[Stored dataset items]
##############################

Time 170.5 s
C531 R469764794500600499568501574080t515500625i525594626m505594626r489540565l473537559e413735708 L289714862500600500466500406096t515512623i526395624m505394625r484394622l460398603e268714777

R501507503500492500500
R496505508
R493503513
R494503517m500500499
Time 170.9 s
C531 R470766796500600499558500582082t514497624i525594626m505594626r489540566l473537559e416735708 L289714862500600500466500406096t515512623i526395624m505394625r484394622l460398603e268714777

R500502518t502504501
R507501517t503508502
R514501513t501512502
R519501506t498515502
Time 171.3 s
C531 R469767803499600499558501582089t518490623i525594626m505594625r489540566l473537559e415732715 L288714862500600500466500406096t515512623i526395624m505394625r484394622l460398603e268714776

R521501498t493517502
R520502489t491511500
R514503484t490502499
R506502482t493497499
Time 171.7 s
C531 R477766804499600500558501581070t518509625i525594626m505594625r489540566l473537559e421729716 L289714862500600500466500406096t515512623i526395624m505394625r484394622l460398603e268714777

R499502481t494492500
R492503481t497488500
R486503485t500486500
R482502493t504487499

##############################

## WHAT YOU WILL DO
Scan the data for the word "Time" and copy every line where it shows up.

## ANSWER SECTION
Time 170.5 s
Time 170.9 s
Time 171.3 s
Time 171.7 s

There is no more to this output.